Re: [PATCH v2 13/35] sched: allow runtime config for PREEMPT_AUTO

Posted by Peter Zijlstra 1 year, 8 months ago

On Thu, Jun 06, 2024 at 08:11:41AM -0700, Ankur Arora wrote:
> 
> Peter Zijlstra <peterz@infradead.org> writes:
> 
> > On Thu, May 30, 2024 at 02:29:45AM -0700, Ankur Arora wrote:
> >>
> >> Peter Zijlstra <peterz@infradead.org> writes:
> >>
> >> > On Mon, May 27, 2024 at 05:34:59PM -0700, Ankur Arora wrote:
> >> >> Reuse sched_dynamic_update() and related logic to enable choosing
> >> >> the preemption model at boot or runtime for PREEMPT_AUTO.
> >> >>
> >> >> The interface is identical to PREEMPT_DYNAMIC.
> >> >
> >> > Colour me confused, why?!? What are you doing and why aren't just just
> >> > adding AUTO to the existing DYNAMIC thing?
> >>
> >> You mean have a single __sched_dynamic_update()? AUTO doesn't use any
> >> of the static_call/static_key stuff so I'm not sure how that would work.
> >
> > *sigh*... see the below, seems to work.
> 
> Sorry, didn't mean for you to have to do all that work to prove the
> point.

Well, for a large part it was needed for me to figure out what your
patches were actually doing anyway. Peel away all the layers and this is
what remains.

> I phrased it badly. I do understand how lazy can be folded in as
> you do here:
> 
> > +	case preempt_dynamic_lazy:
> > +		if (!klp_override)
> > +			preempt_dynamic_disable(cond_resched);
> > +		preempt_dynamic_disable(might_resched);
> > +		preempt_dynamic_enable(preempt_schedule);
> > +		preempt_dynamic_enable(preempt_schedule_notrace);
> > +		preempt_dynamic_enable(irqentry_exit_cond_resched);
> > +		preempt_dynamic_key_enable(preempt_lazy);
> > +		if (mode != preempt_dynamic_mode)
> > +			pr_info("Dynamic Preempt: lazy\n");
> > +		break;
> >  	}
> 
> But, if the long term goal (at least as I understand it) is to get rid
> of cond_resched() -- to allow optimizations that needing to call cond_resched()
> makes impossible -- does it make sense to pull all of these together?

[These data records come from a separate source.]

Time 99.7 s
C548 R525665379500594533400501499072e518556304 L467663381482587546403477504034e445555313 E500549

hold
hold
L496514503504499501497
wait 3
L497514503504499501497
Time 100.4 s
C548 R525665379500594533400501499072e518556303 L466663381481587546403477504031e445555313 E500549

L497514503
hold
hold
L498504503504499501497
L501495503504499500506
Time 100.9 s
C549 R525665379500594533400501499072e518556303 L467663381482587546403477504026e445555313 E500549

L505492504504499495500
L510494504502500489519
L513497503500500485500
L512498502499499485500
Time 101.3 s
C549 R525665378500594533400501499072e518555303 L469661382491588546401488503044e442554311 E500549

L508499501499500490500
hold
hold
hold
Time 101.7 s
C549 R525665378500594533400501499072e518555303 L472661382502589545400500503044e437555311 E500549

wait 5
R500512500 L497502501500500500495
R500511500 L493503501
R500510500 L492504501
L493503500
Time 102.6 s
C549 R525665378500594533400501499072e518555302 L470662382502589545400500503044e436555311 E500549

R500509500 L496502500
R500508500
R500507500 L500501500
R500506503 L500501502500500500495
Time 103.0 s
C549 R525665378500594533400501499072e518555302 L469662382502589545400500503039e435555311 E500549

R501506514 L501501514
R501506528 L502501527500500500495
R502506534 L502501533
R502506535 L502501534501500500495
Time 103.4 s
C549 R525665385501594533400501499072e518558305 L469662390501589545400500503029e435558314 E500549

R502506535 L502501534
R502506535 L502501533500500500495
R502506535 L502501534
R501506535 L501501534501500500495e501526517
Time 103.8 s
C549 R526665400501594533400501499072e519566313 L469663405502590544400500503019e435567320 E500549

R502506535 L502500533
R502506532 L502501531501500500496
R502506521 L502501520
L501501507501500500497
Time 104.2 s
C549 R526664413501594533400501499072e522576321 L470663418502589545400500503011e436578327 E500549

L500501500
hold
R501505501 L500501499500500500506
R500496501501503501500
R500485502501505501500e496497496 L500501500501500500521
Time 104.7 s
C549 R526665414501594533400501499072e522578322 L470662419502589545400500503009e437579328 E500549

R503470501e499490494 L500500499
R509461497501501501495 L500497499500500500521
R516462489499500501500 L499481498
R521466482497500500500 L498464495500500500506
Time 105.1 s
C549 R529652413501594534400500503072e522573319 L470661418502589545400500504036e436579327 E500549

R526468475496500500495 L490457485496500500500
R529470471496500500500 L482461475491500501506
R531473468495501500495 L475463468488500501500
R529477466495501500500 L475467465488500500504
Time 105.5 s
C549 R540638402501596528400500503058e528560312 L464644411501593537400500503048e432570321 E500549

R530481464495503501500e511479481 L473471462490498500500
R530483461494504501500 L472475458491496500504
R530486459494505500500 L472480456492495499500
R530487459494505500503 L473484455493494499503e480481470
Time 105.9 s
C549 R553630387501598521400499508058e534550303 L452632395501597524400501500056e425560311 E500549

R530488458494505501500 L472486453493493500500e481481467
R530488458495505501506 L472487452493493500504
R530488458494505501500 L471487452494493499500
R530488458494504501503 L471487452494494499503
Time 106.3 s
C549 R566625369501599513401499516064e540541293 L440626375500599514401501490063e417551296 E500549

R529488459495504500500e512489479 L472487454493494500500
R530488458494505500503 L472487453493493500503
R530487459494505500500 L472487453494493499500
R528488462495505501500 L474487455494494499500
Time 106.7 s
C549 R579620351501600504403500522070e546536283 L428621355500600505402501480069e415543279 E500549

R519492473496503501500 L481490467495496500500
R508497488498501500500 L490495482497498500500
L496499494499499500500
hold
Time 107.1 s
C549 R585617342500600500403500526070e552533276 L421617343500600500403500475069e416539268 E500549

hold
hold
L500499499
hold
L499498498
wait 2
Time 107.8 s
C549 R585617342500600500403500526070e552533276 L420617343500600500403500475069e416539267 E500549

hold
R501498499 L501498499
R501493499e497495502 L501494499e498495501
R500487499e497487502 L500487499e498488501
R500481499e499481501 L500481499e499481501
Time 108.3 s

It certainly doesn't make sense to add yet another configurable thing. We
have one, so yes add it here.

> Say, eventually preempt_dynamic_lazy and preempt_dynamic_full are the
> only two models left. Then we will have (modulo figuring out how to
> switch over klp from cond_resched() to a different unwinding technique):
> 
> static void __sched_dynamic_update(int mode)
> {
>         preempt_dynamic_enable(preempt_schedule);
>         preempt_dynamic_enable(preempt_schedule_notrace);
>         preempt_dynamic_enable(irqentry_exit_cond_resched);
> 
>         switch (mode) {
>         case preempt_dynamic_full:
>                 preempt_dynamic_key_disable(preempt_lazy);
>                 if (mode != preempt_dynamic_mode)
>                         pr_info("%s: full\n", PREEMPT_MODE);
>                 break;
> 
> 	case preempt_dynamic_lazy:
> 		preempt_dynamic_key_enable(preempt_lazy);
> 		if (mode != preempt_dynamic_mode)
> 			pr_info("Dynamic Preempt: lazy\n");
> 		break;
>         }
> 
>         preempt_dynamic_mode = mode;
> }
> 
> Which is pretty similar to what the PREEMPT_AUTO code was doing.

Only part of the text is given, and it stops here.